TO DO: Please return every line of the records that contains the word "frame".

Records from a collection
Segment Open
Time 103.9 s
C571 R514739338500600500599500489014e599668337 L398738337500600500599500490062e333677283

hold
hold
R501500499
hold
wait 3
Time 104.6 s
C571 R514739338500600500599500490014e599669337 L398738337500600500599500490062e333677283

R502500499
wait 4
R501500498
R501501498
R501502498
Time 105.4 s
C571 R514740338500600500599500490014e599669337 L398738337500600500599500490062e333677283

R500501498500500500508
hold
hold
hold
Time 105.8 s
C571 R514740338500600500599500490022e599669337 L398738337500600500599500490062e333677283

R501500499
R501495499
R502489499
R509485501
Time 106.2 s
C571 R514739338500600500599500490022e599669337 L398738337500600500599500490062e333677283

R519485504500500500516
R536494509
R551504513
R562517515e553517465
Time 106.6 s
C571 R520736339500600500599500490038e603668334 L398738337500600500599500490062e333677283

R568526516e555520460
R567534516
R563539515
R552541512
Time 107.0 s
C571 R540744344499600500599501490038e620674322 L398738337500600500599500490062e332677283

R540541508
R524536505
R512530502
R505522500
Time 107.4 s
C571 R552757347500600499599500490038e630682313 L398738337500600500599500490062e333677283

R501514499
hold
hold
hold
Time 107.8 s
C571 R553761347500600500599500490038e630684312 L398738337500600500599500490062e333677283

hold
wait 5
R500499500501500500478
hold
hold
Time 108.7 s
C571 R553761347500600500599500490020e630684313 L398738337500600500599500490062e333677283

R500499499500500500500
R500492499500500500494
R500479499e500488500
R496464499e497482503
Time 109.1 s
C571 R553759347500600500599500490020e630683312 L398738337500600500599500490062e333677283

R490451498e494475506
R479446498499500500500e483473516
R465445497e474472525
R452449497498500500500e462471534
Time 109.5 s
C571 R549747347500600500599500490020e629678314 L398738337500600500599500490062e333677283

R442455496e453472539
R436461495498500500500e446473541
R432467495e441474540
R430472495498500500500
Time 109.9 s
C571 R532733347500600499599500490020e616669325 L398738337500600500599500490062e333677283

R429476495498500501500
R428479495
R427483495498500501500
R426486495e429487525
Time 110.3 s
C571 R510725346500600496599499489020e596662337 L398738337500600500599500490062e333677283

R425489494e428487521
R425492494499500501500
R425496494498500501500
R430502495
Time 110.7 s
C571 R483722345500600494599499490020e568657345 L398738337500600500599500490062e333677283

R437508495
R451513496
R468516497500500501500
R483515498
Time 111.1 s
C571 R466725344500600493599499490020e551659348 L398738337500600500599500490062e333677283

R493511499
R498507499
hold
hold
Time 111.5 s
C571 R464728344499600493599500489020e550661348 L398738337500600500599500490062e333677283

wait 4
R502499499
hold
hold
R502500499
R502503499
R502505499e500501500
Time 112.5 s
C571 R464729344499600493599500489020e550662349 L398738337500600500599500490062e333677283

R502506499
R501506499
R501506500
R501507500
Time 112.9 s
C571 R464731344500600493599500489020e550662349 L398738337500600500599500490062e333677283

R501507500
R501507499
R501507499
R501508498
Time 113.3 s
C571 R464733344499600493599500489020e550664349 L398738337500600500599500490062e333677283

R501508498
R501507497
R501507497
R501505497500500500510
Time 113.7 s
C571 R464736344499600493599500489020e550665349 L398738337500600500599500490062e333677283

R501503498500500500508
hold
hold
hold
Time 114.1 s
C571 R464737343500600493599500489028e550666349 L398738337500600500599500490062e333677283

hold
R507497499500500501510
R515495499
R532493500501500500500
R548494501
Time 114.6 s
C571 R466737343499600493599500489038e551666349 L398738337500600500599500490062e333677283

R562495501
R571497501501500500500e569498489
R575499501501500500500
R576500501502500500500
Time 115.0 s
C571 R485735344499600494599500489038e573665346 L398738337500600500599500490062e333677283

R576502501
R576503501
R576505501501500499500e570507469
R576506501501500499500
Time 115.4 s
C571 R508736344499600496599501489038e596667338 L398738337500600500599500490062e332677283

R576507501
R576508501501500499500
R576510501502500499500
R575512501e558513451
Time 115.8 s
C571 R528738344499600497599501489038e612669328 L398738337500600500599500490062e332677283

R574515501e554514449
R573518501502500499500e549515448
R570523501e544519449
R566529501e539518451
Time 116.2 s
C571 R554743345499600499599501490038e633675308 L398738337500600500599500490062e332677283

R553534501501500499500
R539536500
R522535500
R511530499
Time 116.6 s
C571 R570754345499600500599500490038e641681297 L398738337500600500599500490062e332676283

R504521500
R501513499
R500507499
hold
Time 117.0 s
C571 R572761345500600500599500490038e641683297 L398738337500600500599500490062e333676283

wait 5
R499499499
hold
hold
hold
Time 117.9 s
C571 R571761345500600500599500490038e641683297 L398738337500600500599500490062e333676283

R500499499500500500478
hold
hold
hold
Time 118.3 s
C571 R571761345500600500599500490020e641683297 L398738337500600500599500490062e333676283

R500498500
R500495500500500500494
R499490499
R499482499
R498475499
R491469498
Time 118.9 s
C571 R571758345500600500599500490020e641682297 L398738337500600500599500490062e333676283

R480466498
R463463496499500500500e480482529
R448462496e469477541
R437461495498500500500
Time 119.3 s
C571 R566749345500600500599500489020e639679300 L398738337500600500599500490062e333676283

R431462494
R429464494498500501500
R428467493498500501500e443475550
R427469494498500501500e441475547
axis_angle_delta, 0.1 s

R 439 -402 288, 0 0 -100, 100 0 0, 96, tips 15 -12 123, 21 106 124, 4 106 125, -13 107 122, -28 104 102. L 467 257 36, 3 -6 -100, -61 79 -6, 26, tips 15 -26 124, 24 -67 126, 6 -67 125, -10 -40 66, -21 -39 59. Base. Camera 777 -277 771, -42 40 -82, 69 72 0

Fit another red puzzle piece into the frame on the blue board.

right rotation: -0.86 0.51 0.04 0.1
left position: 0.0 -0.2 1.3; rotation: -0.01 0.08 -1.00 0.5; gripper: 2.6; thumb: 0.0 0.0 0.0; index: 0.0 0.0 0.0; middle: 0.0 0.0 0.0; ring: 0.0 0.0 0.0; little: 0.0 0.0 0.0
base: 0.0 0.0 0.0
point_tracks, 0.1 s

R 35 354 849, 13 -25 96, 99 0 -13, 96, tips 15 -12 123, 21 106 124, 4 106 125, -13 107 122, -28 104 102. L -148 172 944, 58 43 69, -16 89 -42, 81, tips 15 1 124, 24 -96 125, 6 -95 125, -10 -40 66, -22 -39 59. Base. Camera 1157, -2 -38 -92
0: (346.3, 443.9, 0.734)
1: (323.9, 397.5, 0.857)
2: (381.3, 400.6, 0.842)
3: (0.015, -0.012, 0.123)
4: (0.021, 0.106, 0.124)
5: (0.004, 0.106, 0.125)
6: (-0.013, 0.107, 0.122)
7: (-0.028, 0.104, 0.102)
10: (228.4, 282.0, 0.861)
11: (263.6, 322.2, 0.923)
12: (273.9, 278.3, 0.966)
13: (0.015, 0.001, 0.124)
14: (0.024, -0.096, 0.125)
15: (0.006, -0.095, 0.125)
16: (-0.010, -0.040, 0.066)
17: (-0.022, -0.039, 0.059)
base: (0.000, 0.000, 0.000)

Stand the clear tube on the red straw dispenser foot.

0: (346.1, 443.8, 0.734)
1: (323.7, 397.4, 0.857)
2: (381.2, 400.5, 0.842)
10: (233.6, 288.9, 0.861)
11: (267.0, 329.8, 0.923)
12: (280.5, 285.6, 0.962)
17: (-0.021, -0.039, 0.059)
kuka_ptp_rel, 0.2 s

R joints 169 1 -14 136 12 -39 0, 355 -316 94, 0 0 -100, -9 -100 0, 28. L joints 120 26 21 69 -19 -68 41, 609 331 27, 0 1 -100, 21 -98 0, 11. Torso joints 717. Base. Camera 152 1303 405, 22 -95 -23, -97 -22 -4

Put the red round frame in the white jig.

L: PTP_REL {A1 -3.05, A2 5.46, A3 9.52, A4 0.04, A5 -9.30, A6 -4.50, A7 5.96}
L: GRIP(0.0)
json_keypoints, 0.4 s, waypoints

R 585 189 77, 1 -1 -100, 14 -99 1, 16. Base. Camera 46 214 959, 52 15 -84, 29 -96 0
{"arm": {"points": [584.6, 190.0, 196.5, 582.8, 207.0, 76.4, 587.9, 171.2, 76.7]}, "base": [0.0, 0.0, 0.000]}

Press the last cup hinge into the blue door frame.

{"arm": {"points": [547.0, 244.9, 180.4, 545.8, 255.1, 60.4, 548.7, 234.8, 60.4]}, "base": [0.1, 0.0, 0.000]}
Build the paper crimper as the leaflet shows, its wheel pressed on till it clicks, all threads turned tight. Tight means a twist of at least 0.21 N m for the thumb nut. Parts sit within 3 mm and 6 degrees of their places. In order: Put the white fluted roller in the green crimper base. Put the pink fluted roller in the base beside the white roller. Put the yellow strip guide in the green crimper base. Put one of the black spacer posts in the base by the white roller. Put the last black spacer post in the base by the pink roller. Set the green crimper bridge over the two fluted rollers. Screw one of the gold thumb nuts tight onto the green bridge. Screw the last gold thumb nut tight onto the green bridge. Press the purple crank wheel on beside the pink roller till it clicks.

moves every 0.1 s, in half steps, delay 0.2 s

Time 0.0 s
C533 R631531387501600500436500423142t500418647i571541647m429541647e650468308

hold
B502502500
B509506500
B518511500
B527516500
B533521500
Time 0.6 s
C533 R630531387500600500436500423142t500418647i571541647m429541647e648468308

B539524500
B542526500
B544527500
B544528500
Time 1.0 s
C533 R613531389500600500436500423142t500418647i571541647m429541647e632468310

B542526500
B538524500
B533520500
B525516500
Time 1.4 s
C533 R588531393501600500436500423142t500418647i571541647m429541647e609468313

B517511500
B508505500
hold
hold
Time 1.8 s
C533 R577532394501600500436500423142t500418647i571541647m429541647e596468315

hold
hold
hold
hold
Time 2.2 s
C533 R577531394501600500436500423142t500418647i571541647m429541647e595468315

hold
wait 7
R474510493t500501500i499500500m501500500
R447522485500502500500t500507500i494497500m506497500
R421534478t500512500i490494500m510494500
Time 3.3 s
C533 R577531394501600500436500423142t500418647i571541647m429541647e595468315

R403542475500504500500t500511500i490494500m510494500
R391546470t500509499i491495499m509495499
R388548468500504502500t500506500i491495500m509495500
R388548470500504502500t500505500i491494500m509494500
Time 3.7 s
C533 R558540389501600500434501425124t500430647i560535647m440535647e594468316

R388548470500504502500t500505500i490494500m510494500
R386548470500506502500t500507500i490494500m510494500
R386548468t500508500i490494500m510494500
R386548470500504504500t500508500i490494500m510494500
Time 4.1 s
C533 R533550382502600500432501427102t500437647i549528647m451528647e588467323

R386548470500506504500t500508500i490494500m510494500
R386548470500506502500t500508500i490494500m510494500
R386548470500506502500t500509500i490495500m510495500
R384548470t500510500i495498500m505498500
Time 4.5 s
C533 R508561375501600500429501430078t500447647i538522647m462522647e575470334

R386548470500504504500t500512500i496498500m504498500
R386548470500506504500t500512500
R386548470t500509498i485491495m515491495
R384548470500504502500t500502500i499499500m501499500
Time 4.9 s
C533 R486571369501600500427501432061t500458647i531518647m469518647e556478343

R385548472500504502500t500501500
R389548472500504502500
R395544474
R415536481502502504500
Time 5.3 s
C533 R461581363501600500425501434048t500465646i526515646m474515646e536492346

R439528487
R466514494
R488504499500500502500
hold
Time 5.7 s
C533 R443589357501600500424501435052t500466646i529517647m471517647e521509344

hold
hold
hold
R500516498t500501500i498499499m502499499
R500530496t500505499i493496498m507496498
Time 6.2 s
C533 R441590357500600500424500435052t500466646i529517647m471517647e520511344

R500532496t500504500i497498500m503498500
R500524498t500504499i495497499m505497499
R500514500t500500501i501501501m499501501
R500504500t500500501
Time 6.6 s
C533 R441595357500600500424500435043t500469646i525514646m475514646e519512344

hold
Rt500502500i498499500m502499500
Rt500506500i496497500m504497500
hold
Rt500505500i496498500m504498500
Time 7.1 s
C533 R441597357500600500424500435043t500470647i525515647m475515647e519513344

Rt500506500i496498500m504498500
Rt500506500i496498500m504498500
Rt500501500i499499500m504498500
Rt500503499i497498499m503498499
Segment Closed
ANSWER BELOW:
Fit another red puzzle piece into the frame on the blue board.
Put the red round frame in the white jig.
Press the last cup hinge into the blue door frame.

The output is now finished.